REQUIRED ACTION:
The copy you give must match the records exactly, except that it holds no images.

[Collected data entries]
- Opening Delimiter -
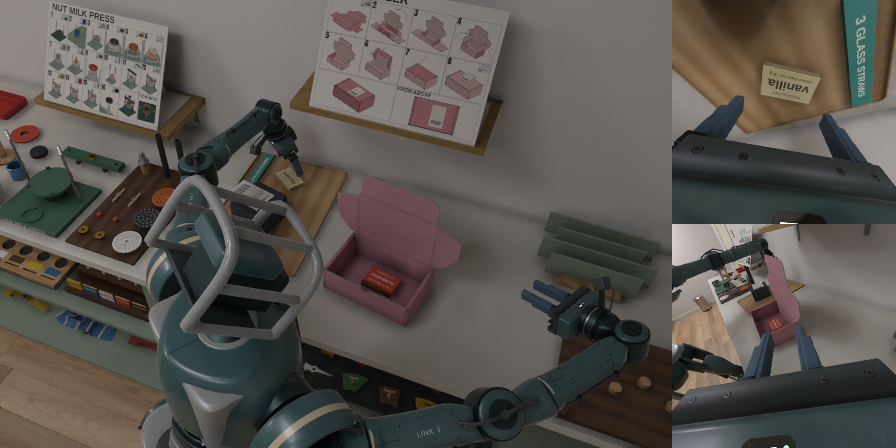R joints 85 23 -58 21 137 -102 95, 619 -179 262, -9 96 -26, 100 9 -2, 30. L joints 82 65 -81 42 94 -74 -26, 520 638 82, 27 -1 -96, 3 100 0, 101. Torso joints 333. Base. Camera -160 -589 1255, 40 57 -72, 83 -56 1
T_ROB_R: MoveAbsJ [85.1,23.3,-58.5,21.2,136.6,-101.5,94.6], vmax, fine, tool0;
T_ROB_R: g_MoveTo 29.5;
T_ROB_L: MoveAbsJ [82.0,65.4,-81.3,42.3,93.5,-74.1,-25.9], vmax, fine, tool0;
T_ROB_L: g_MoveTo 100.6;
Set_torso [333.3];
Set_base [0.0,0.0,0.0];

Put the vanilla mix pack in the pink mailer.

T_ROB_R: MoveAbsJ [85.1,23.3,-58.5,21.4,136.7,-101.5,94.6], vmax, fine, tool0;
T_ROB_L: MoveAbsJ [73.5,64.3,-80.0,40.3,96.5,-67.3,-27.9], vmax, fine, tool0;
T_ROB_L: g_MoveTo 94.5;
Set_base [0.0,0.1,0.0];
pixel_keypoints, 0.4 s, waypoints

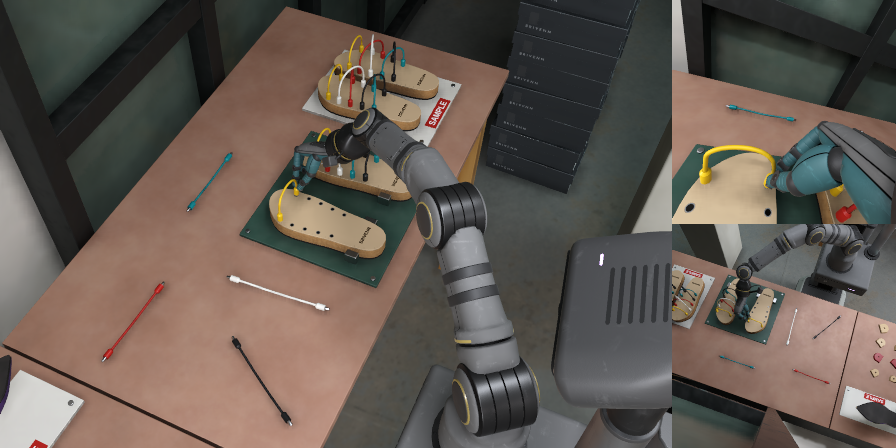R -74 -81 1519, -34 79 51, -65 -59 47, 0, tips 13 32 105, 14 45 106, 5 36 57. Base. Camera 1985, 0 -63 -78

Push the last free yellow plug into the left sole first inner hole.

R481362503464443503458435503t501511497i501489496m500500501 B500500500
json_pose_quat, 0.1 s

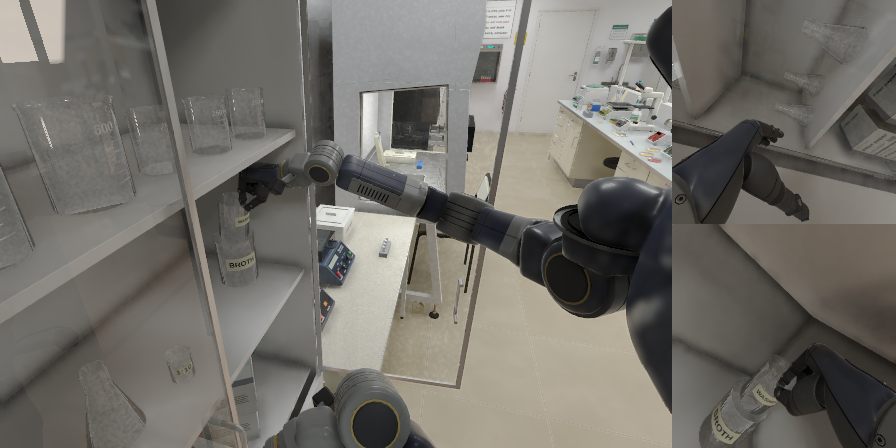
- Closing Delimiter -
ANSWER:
R joints 85 23 -58 21 137 -102 95, 619 -179 262, -9 96 -26, 100 9 -2, 30. L joints 82 65 -81 42 94 -74 -26, 520 638 82, 27 -1 -96, 3 100 0, 101. Torso joints 333. Base. Camera -160 -589 1255, 40 57 -72, 83 -56 1
T_ROB_R: MoveAbsJ [85.1,23.3,-58.5,21.2,136.6,-101.5,94.6], vmax, fine, tool0;
T_ROB_R: g_MoveTo 29.5;
T_ROB_L: MoveAbsJ [82.0,65.4,-81.3,42.3,93.5,-74.1,-25.9], vmax, fine, tool0;
T_ROB_L: g_MoveTo 100.6;
Set_torso [333.3];
Set_base [0.0,0.0,0.0];

Put the vanilla mix pack in the pink mailer.

T_ROB_R: MoveAbsJ [85.1,23.3,-58.5,21.4,136.7,-101.5,94.6], vmax, fine, tool0;
T_ROB_L: MoveAbsJ [73.5,64.3,-80.0,40.3,96.5,-67.3,-27.9], vmax, fine, tool0;
T_ROB_L: g_MoveTo 94.5;
Set_base [0.0,0.1,0.0];
pixel_keypoints, 0.4 s, waypoints

R -74 -81 1519, -34 79 51, -65 -59 47, 0, tips 13 32 105, 14 45 106, 5 36 57. Base. Camera 1985, 0 -63 -78

Push the last free yellow plug into the left sole first inner hole.

R481362503464443503458435503t501511497i501489496m500500501 B500500500
json_pose_quat, 0.1 s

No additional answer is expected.